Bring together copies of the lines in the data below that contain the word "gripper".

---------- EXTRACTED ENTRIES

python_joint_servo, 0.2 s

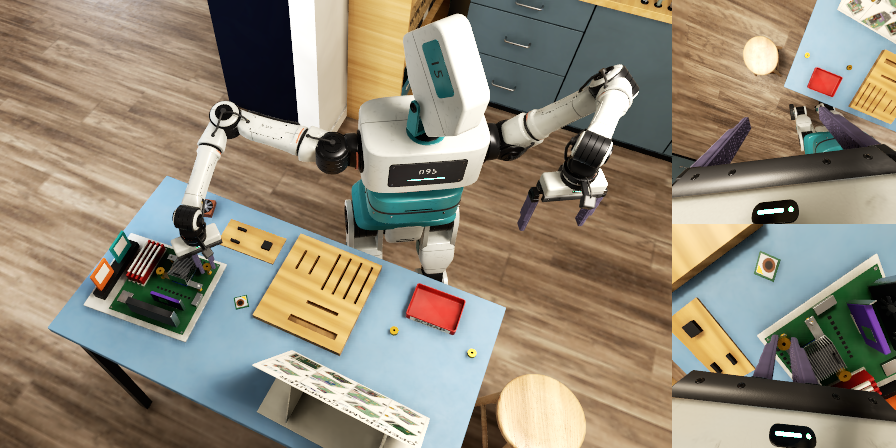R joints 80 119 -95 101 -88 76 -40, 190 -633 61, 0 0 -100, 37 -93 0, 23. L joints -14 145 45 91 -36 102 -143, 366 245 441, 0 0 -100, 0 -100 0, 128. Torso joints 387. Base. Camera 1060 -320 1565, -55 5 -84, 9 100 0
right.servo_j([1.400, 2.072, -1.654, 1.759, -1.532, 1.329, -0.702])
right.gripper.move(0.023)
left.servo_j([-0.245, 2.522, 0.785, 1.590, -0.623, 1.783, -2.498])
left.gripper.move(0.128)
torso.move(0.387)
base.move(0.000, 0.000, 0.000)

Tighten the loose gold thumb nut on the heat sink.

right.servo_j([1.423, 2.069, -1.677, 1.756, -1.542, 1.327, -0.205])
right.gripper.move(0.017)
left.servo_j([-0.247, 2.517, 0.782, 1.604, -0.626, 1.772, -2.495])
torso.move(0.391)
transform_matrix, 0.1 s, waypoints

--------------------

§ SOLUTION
right.gripper.move(0.023)
left.gripper.move(0.128)
right.gripper.move(0.017)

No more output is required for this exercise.